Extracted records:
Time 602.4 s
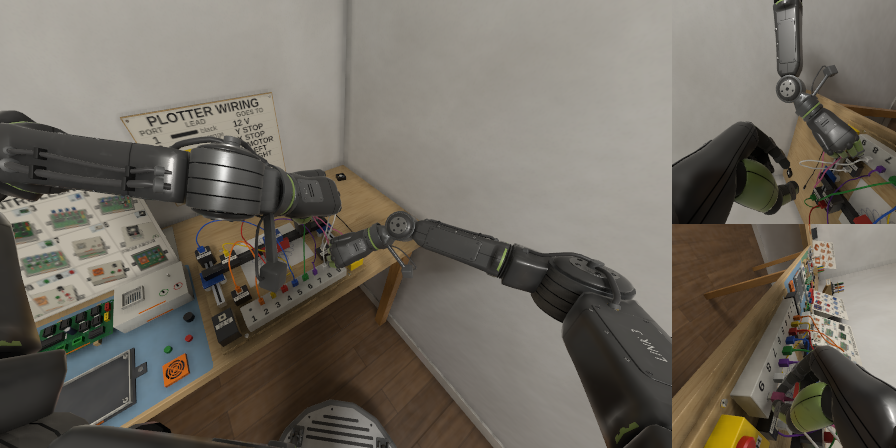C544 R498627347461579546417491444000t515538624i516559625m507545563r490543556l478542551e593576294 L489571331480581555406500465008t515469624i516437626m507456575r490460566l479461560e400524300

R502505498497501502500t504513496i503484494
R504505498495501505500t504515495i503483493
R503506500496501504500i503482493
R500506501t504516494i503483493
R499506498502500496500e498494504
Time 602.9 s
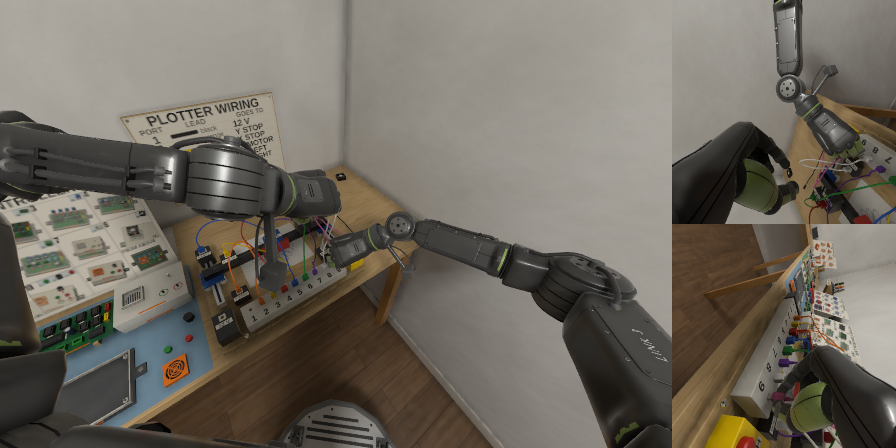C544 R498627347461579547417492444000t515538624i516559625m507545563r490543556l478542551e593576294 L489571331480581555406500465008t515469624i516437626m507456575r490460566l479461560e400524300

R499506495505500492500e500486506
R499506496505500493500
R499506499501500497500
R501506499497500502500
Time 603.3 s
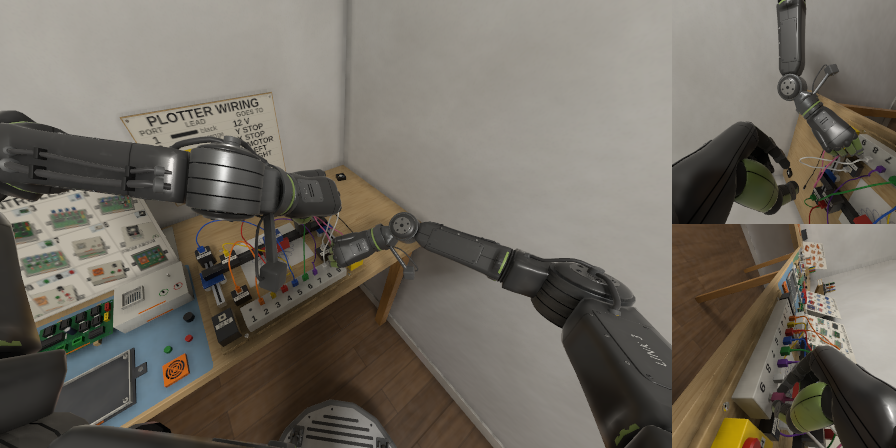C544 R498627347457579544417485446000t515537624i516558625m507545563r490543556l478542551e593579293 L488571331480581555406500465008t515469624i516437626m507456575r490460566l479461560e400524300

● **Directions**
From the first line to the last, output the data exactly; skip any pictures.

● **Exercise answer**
Time 602.4 s
C544 R498627347461579546417491444000t515538624i516559625m507545563r490543556l478542551e593576294 L489571331480581555406500465008t515469624i516437626m507456575r490460566l479461560e400524300

R502505498497501502500t504513496i503484494
R504505498495501505500t504515495i503483493
R503506500496501504500i503482493
R500506501t504516494i503483493
R499506498502500496500e498494504
Time 602.9 s
C544 R498627347461579547417492444000t515538624i516559625m507545563r490543556l478542551e593576294 L489571331480581555406500465008t515469624i516437626m507456575r490460566l479461560e400524300

R499506495505500492500e500486506
R499506496505500493500
R499506499501500497500
R501506499497500502500
Time 603.3 s
C544 R498627347457579544417485446000t515537624i516558625m507545563r490543556l478542551e593579293 L488571331480581555406500465008t515469624i516437626m507456575r490460566l479461560e400524300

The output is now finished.